Time-Evolving to Space-Evolving Thermal Instability of a Porous Medium Flow

TL;DR

This paper investigates the stability of a porous medium flow under time-periodic perturbations, focusing on how localized disturbances evolve spatially, providing new insights into the transition to instability in such systems.

Contribution

It introduces a novel approach by analyzing time-evolving perturbations in the spatial stability of porous medium flow, extending classical Fourier mode analysis.

Findings

Identifies conditions for amplification or decay of localized perturbations.

Determines the spatial stability/instability threshold for the flow.

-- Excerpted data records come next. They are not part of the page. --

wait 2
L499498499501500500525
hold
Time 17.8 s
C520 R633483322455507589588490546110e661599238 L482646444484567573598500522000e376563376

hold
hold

Provides a framework for analyzing time-periodic disturbances in porous media.

Abstract

The Rayleigh-B\'enard instability of the stationary throughflow in a horizontal porous layer, also known as Prats' problem, is here analysed in a fresh new perspective. In fact, the classical analysis of the linear instability, carried out by employing space-periodic Fourier modes, is here reconsidered by focussing on the effects of time-periodic and space-evolving modes. The basic stationary flow is assumed to be perturbed by a localised source of perturbation which is steady-periodic in time. Then, the streamwise development of such perturbations is monitored in order to detect their possible amplification or decay in the direction of propagation. Accordingly, the spatial stability/instability threshold is determined. The study is carried out by employing a Fourier transform formalism, where the transformed variable is time.